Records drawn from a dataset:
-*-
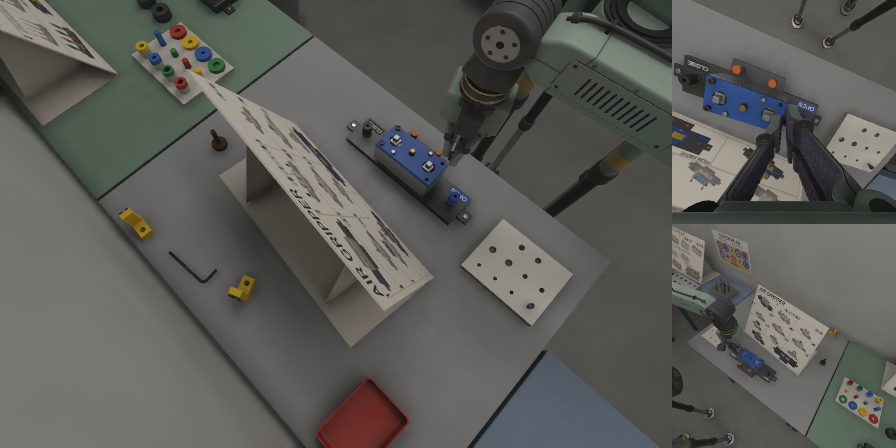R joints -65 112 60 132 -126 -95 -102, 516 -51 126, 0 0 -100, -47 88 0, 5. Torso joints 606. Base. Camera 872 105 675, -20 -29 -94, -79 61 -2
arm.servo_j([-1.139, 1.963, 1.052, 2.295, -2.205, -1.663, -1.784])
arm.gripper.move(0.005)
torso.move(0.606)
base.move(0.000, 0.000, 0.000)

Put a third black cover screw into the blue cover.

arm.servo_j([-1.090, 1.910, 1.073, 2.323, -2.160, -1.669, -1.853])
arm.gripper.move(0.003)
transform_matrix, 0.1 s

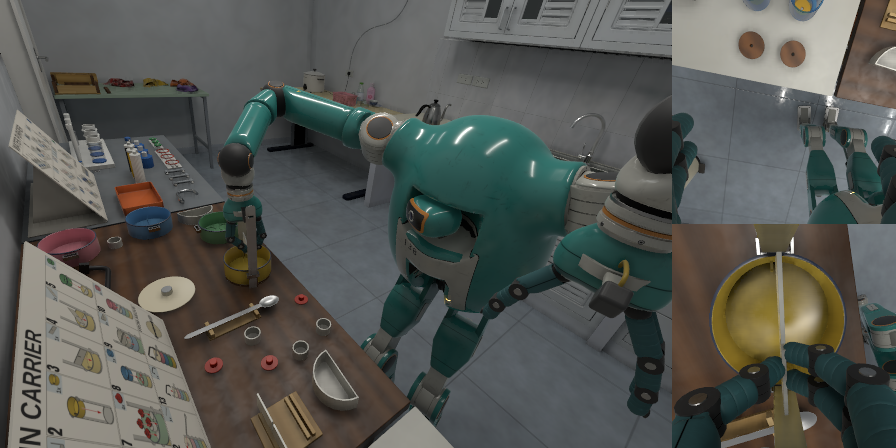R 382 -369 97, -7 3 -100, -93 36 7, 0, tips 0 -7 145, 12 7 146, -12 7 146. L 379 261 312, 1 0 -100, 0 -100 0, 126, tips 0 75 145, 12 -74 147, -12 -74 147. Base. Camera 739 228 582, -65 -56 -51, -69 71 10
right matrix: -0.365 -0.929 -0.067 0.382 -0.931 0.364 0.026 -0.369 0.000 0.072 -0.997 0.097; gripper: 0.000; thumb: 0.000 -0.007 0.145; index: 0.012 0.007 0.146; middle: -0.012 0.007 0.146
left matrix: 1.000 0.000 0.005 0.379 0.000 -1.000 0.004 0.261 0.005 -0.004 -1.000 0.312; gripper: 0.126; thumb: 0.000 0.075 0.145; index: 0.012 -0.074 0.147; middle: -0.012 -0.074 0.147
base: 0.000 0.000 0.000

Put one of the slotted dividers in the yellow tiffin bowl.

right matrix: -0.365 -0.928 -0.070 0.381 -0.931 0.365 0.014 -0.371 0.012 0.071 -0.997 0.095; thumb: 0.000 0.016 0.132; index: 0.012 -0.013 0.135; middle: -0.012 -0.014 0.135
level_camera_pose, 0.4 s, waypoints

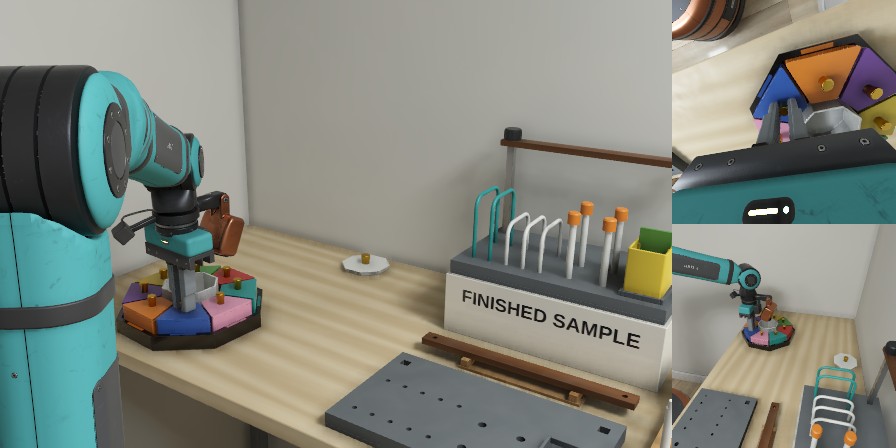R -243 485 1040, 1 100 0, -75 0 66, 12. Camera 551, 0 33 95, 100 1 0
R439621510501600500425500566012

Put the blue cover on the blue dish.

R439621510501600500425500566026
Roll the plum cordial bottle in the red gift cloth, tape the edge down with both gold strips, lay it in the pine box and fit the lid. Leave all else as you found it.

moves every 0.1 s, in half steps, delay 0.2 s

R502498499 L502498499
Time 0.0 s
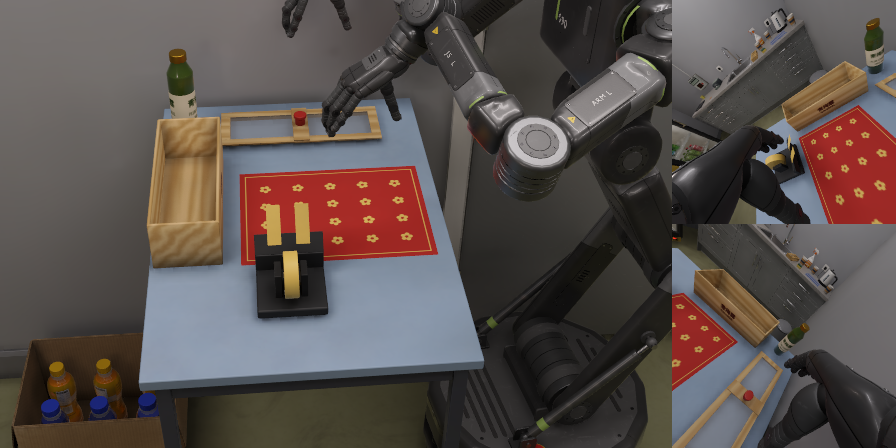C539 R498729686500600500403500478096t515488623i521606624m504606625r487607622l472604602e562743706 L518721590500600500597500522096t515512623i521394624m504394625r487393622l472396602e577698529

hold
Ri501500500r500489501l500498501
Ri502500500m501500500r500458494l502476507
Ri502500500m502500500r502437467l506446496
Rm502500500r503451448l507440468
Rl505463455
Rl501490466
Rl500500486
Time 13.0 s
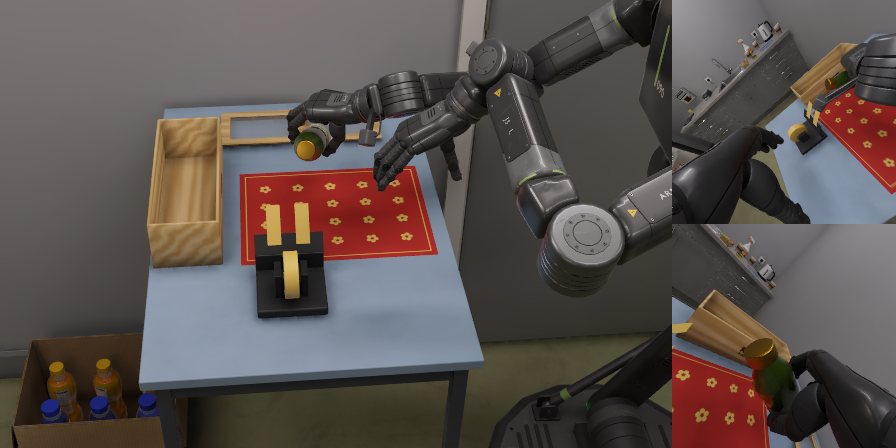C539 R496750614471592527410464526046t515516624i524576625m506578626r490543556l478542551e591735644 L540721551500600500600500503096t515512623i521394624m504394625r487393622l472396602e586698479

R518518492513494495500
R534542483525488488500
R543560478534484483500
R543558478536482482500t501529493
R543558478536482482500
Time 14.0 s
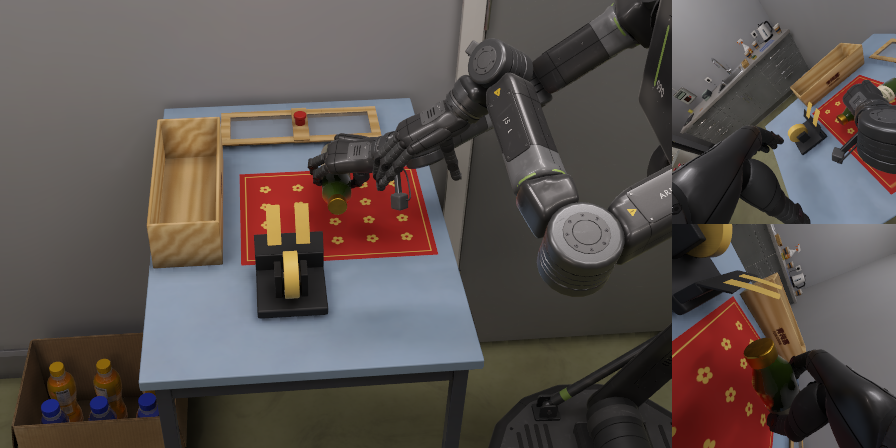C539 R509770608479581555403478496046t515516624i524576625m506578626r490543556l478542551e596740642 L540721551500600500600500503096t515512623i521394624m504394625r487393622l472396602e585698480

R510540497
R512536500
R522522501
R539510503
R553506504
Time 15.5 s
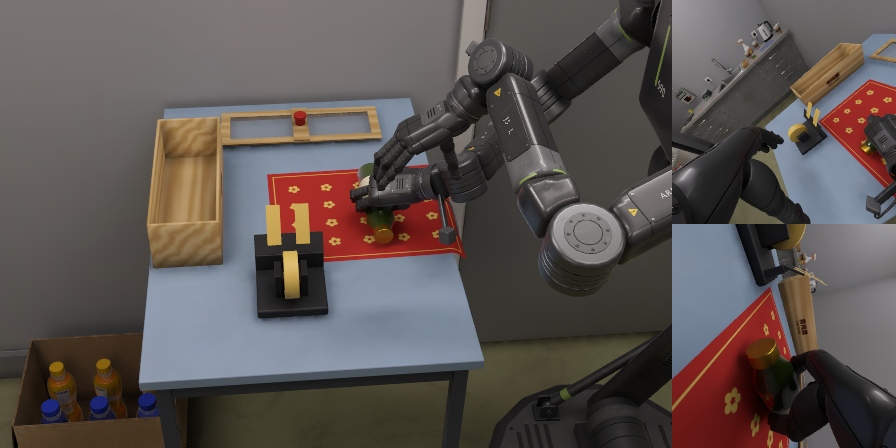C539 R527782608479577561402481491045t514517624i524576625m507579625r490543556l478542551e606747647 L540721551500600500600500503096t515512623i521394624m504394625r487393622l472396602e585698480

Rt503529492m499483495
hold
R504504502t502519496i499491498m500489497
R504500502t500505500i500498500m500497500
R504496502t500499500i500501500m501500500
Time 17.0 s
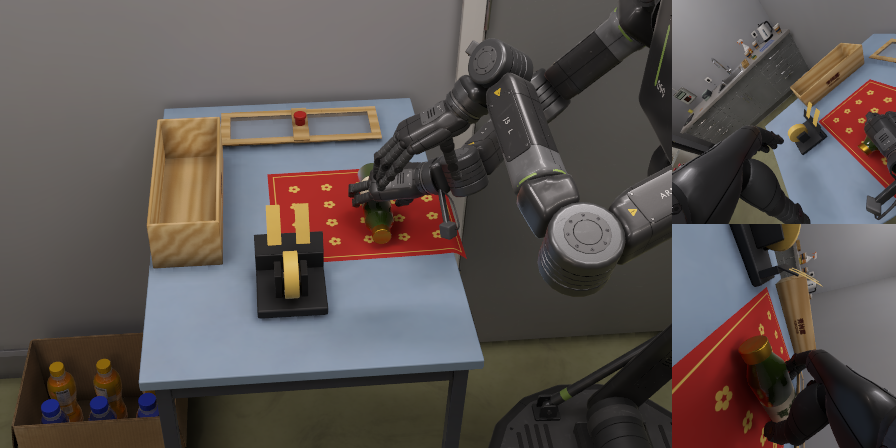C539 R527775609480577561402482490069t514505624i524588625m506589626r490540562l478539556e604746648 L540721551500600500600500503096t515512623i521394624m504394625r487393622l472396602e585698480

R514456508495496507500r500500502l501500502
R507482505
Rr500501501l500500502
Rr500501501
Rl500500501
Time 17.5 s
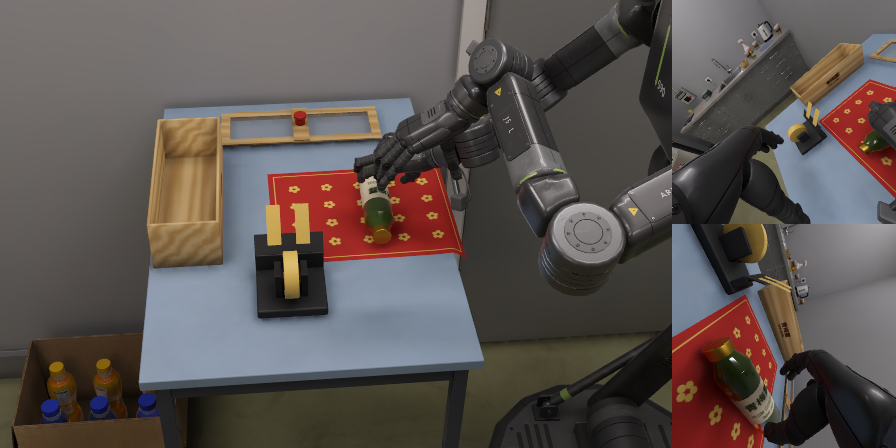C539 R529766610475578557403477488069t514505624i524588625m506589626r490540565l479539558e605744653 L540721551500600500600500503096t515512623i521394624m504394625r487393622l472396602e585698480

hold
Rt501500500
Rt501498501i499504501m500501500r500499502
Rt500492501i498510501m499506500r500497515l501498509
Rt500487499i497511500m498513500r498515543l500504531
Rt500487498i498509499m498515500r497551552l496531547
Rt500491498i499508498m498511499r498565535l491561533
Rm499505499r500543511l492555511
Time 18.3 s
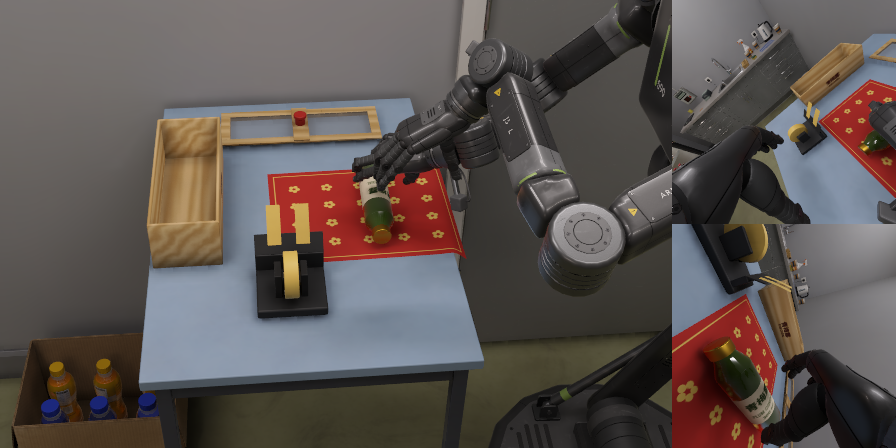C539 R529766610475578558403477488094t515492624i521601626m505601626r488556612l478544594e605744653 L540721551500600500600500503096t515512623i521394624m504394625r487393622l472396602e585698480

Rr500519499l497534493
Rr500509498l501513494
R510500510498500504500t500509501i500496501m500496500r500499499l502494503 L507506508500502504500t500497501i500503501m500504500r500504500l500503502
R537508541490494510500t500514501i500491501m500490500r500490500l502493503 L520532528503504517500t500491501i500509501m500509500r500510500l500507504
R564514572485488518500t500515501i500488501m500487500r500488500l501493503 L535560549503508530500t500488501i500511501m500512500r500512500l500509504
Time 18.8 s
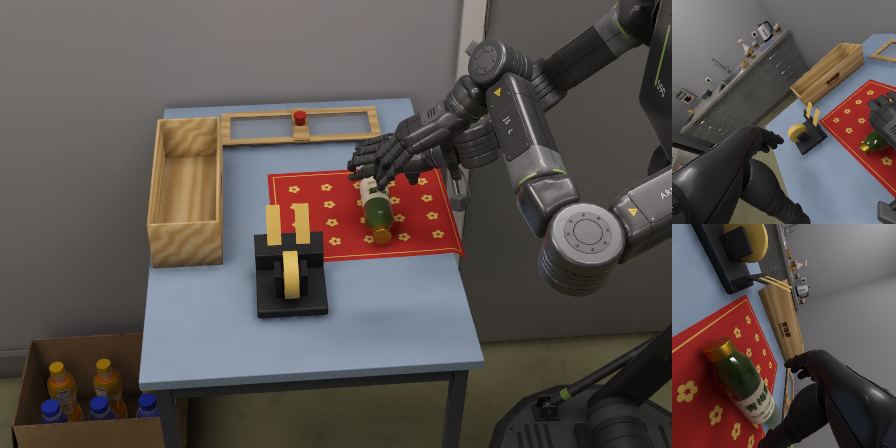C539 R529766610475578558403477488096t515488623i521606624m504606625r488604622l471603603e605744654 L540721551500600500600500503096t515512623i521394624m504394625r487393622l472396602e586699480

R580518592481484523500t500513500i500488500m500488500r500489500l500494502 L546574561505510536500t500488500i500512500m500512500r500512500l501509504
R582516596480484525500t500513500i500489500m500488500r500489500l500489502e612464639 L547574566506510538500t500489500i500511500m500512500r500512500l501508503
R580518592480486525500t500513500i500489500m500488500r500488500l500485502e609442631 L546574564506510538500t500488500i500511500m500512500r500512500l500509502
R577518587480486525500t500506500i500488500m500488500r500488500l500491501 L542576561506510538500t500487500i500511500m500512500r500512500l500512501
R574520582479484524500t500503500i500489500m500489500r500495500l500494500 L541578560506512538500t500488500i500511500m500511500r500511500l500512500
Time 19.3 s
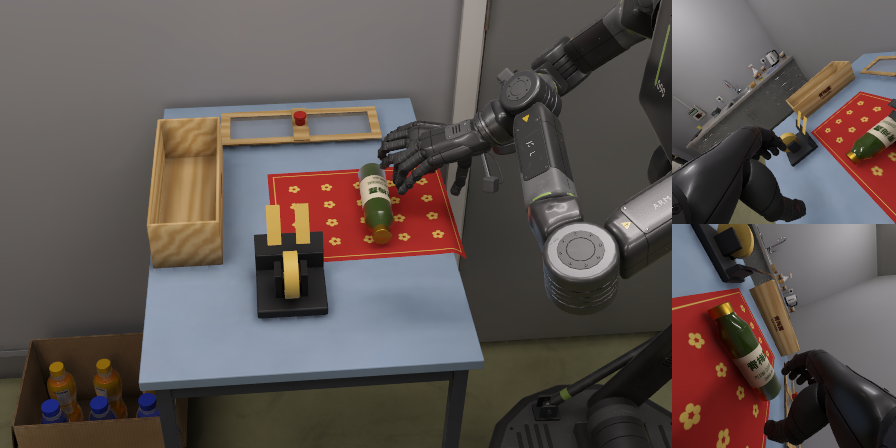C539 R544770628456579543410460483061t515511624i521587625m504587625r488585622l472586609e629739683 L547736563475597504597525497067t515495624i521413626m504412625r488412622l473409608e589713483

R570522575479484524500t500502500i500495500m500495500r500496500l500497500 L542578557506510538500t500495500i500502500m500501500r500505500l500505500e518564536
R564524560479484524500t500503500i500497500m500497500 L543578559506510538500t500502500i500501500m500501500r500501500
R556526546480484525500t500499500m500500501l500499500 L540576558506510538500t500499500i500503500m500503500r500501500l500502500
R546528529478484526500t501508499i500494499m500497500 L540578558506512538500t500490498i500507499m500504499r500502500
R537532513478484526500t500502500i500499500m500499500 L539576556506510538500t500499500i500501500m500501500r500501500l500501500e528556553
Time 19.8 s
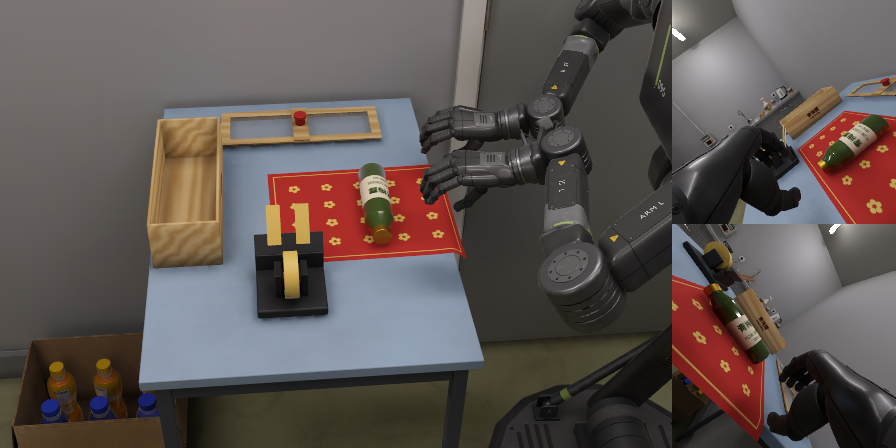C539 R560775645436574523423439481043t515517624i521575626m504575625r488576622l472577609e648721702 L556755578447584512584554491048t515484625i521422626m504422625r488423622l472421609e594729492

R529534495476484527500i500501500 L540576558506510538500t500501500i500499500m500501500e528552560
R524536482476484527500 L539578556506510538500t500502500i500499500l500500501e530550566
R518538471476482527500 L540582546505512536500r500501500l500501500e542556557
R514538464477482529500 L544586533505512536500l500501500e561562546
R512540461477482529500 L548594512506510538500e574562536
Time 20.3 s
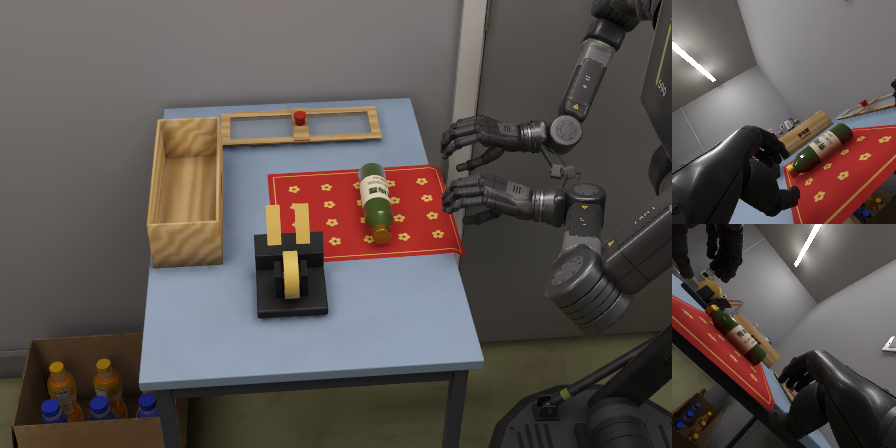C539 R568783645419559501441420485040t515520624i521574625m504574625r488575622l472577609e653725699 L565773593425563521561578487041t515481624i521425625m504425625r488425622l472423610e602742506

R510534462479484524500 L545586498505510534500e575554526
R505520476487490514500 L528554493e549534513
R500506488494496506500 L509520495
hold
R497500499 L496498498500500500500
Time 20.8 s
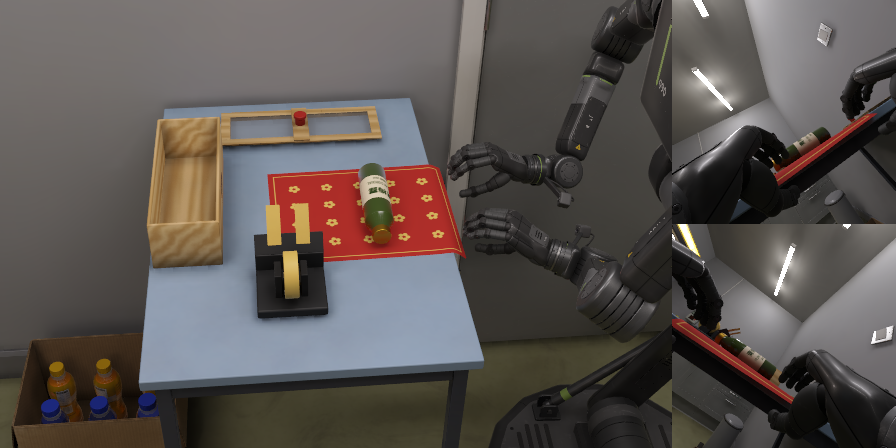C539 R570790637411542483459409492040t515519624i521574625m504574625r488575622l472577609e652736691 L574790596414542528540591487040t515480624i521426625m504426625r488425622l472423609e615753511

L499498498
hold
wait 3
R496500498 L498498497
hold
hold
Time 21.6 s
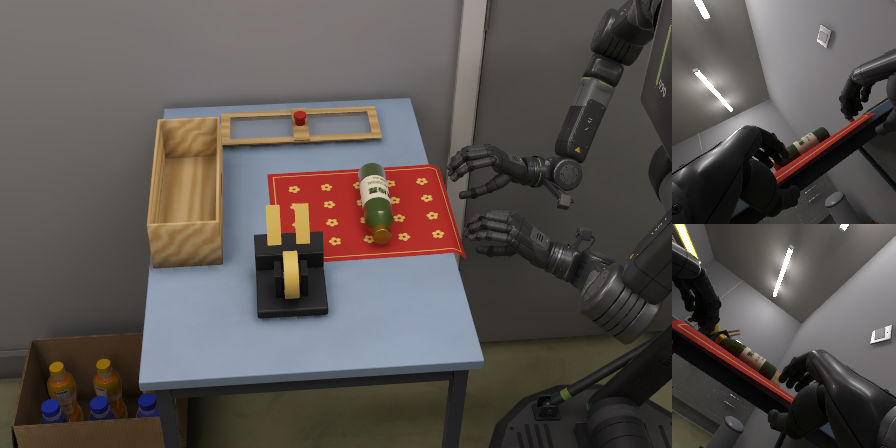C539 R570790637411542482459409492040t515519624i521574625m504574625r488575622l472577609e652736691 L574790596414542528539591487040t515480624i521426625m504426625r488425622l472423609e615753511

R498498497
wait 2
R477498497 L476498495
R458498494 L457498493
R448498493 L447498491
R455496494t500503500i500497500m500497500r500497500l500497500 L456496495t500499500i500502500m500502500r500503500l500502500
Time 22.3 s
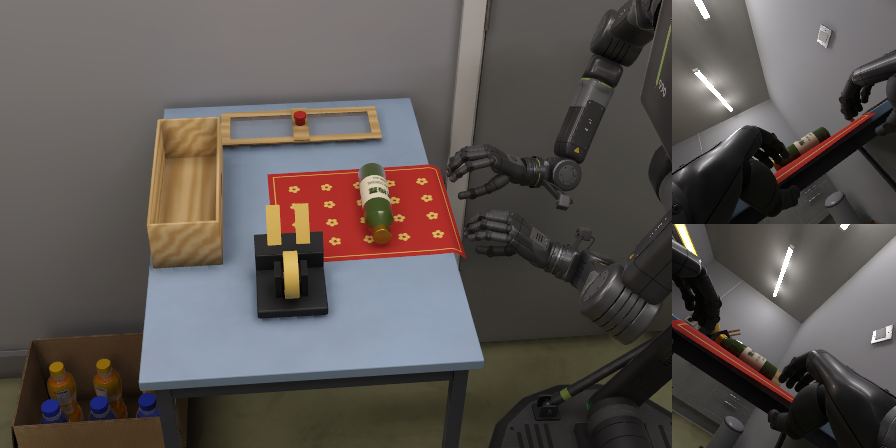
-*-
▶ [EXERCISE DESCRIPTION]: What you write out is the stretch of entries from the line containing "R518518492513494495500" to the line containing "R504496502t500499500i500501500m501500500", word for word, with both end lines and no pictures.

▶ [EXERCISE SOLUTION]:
R518518492513494495500
R534542483525488488500
R543560478534484483500
R543558478536482482500t501529493
R543558478536482482500
Time 14.0 s
C539 R509770608479581555403478496046t515516624i524576625m506578626r490543556l478542551e596740642 L540721551500600500600500503096t515512623i521394624m504394625r487393622l472396602e585698480

R510540497
R512536500
R522522501
R539510503
R553506504
Time 15.5 s
C539 R527782608479577561402481491045t514517624i524576625m507579625r490543556l478542551e606747647 L540721551500600500600500503096t515512623i521394624m504394625r487393622l472396602e585698480

Rt503529492m499483495
hold
R504504502t502519496i499491498m500489497
R504500502t500505500i500498500m500497500
R504496502t500499500i500501500m501500500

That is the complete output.